После сказочных полинезийских островов следующая остановка была сделана в замечательной вьетнамской бухте, где – по мнению внутреннего голоса Егора – в двадцать первом веке будет располагаться большой город-порт Сайгон. Вьетнамцы тоже оказались людьми на редкость вежливыми, добронравными и гостеприимными, продав путешественникам – за сущие копейки – несколько тонн молочно-белого риса.
Потом ещё был остров Тайвань, где фрегаты отстаивались целых три недели, пережидая зимние шторма. Гертруда Лаудруп, посетив припортовый городок, накупила целую гору отличной фарфоровой посуды и несколько кип превосходной, чуть желтоватой бумаги.
Изучение же испанского языка продвигалось вперёд семимильными шагами. Ещё на полинезийских островах к Егору и Саньке подключились супруги Лаудрупы, а несколько позже и все дети, включая маленькую Лизу Бровкину, которой данный язык давался на удивление легко. Всего-то через месяц занятий девочка пыталась, даже, сочинять на испанском нехитрые стишки.
Наконец, уже в середине апреля 1705-го года фрегаты, благоразумно обогнув Японские острова, встали на якоря в бухте русского городка Охотска. В свинцово-серых водах плавали осколки голубоватого льда, дул сердитый северный ветерок, на палубе было холодно и промозгло.
«Надо же, прошло больше двадцати месяцев, как мы покинули родные берега!», – с ностальгическими нотками объявил внутренний голос. – «Что за это время произошло в России? Какие новости мы сейчас услышим?».

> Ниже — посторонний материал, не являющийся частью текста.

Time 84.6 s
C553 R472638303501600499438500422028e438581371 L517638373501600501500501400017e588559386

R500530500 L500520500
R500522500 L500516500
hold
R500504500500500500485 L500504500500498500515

Через сорок минут от низкого берега отошла гребная шлюпка, в которой сидели люди в до боли знакомых русских мундирах, и направилась к «Александру», на передней мачте которого был поднят адмиральский вымпел.
– Прекрасные дамы! – Егор строго посмотрел на Саньку и Гертруду. – Извольте, как мы и договаривались ранее, спуститься в кают-компанию! Не беспокойтесь, потом мы вам всё перескажем подробно, ничего не утаивая, – обернулся к Лаудрупу и подбадривающе подмигнул: – Давай, Людвиг, твой выход! А я буду изображать из себя молчаливого боцмана…
По штормтрапу на борт фрегата поднялись трое: совсем ещё молоденький таможенный офицер и двое пожилых сержантов с допотопными ружьями за плечами.
– Меня зовут – Евсей Рыжов. Я есть – поручик, – на очень плохом английском языке сообщил офицерик, с уважением поглядывая на Лаудрупа, чей внешний облик его явно впечатлил.
«Ещё бы, не впечатлил!», – довольно усмехнулся внутренний голос, нечуждый лёгкому тщеславию. – «Глубокие и извилистые шрамы на лице, пустой рукав камзола, полуседые густые усы, кончики которых задорно и воинственно смотрят вверх, массивная золотая серьга в ухе… Классический такой морской волчара, герой модных романов о дальних походах и романтических странствиях…».
Людвиг небрежным жестом остановил поручика и, скупо улыбнувшись, вежливо предложил:
– Мой любезный господин Рыжов! Можете разговаривать со мной по-русски. Зачем же так коверкать язык великого Шекспира? Продолжайте, я вас внимательно слушаю…
– Э-э-э…, – замялся сбитый с толка офицер. – Не соблаговолите ли назвать ваше благородное имя? Какой вы национальности? Цель вашего прихода в порт Охотска?